Today’s virtual assistants, rely on the cloud for the powerful processing needed to respond to requests. But artificial neural network chips coming soon from IBM, Mythic and others will often allow such intensive processing to be carried out in a hearable itself, eliminating the need for an internet connection and allowing near-instantaneous reaction times.
“Voice assistants will no longer remain quiescent until summoned by the user,” says Forrest. “Instead they will intelligently interject at optimum moments throughout the day, influencing the user’s thoughts and behaviour.”
He suggests that the race is on to identify and monetise services that do not necessarily rely on screens. “Advertisers will be quick to harness opportunity to speak to wearers, conveying precisely timed and relevant information based upon geolocation,” he says.
A whole new world of audible applications will develop alongside visual ones, presenting digital enhancement of the soundscape.
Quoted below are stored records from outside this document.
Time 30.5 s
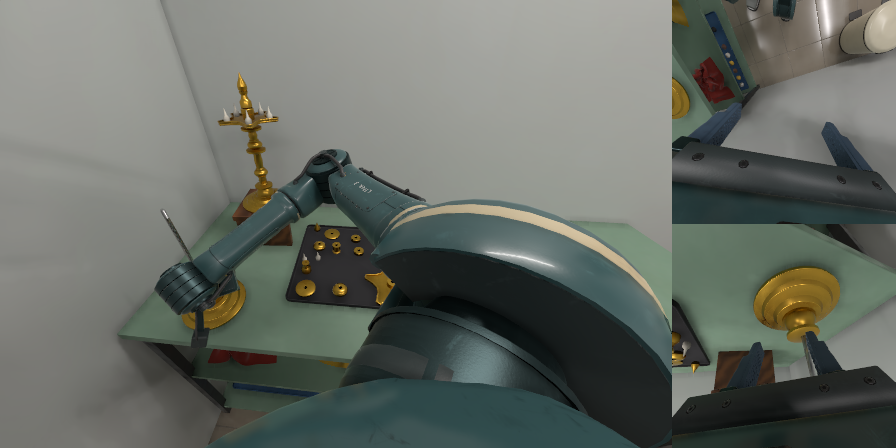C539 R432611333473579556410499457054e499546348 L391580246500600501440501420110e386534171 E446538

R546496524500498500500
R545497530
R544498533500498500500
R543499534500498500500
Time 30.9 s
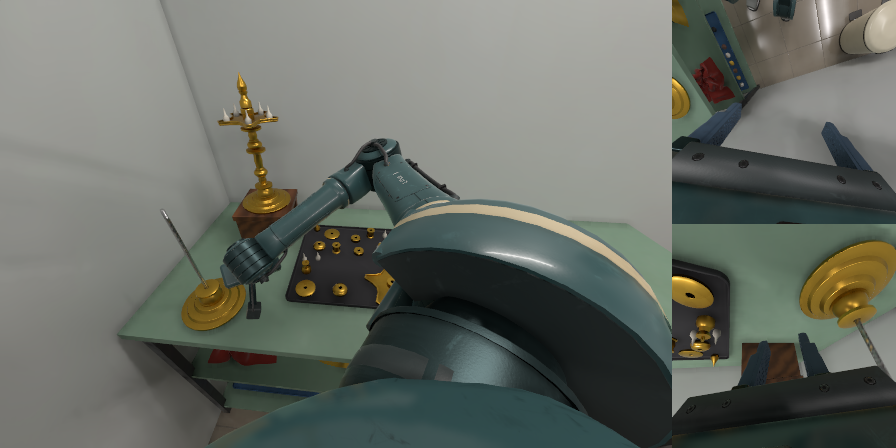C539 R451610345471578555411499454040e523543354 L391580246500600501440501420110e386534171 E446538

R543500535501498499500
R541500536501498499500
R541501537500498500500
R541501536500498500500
Rather than layer the world with visual information, audible AR offers a ‘layered’ listening experience.
Crum thinks future hearables will use software to translate fluctuations in the electrical fields recorded in our ears drawing on decades of research that have helped scientists draw insights into a person’s state of mind from changes in electroencephalograms (EEGs).
By that stage we may not need to talk to our AI at all since it will be reading our minds before we’ve even processed the thought.